Sundance Announces 2017 Lineup With Six Latino Titles

Family Life by Alicia Scherson and Cristián Jiménez

Family Life by Alicia Scherson and Cristián Jiménez

The Sundance Film Festival announced its 2017 competition lineup today. The 33rd edition of the Park City film festival will bring titles from around the globe, including some Latin American and U.S. Latino titles.

The World Cinema Dramatic competition includes four films from the region. From the Dominican Republic comes José María Cabral’s Carpinteros / Woodpeckers, a story of forbidden love in the Dominican Republic’s Najayo Prison. The romance of two prisoners must develop through sign language and without the knowledge of dozens of guards.

From Brazil (jn co-production with the Netherlands, France and Paraguay) comes Felipe Bragança’s Don’t Swallow My Heart, Alligator Girl!. Joca is a 13-year-old Brazilian boy in love with an indigenous Paraguayan girl. To conquer her love, he must face the violent region’s war-torn past and the secrets of his elder brother, Fernando, a motorcycle cowboy.

In the Chilean Family Life by Alicia Scherson and Cristián Jiménez, a lonely man fabricates the existence of a vindictive ex-wife withholding his daughter, in order to gain the sympathy of the single mother he has just met.

Sueño en otro idioma / I Dream in Another Language by Mexican director Ernesto Contreras is the story of the last two speakers of a millennia-old language who haven’t spoken in 50 years, as a young linguist tries to bring them together.

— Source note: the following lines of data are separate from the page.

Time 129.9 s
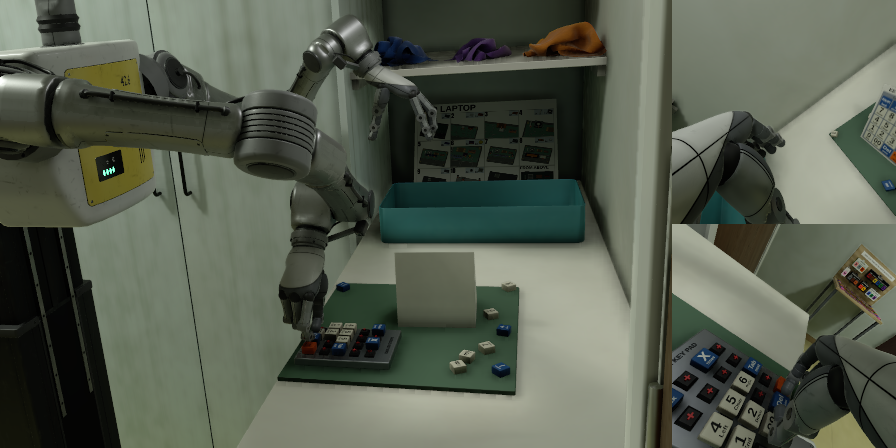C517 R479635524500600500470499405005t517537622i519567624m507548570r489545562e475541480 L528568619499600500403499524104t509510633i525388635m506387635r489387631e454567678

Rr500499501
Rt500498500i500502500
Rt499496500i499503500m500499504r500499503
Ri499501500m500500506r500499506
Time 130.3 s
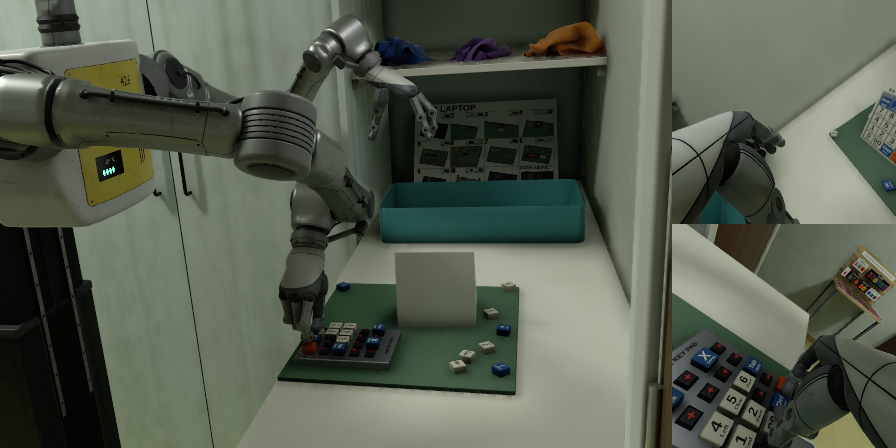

The U.S. Documentary Competition includes two Latino titles. Mala Mala directors Dan Sickles and Antonio Santini are back with their followup doc Dina, where an eccentric suburban woman and a Walmart door-greeter navigate their evolving relationship in this unconventional love story.

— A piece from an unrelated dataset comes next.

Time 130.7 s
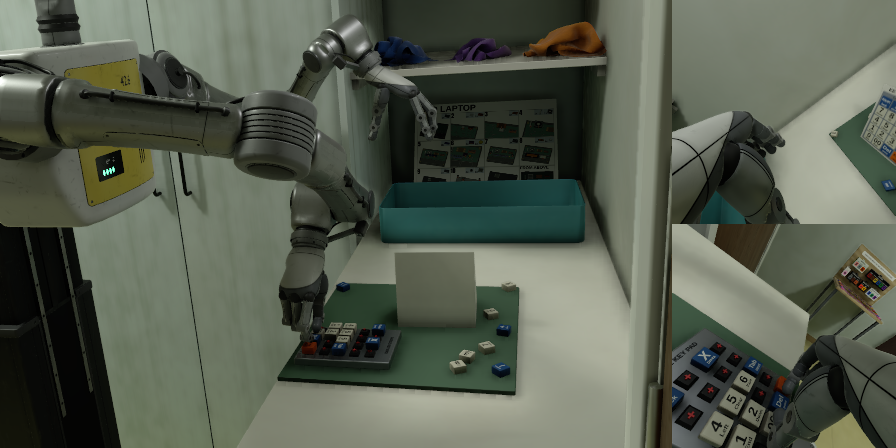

Dolores by Peter Bratt chronicles the life of activist Dolores Huerta as she bucks 1950s gender conventions by co-founding the country’s first farmworkers’ union. Wrestling with raising 11 children, gender bias, union defeat and victory, and nearly dying after a San Francisco Police beating, Dolores emerges with a vision that connects her newfound feminism with racial and class justice.

The 33rd edition of the Sundance Film Festival will take place January 19-29, 2017 in Park City, Utah.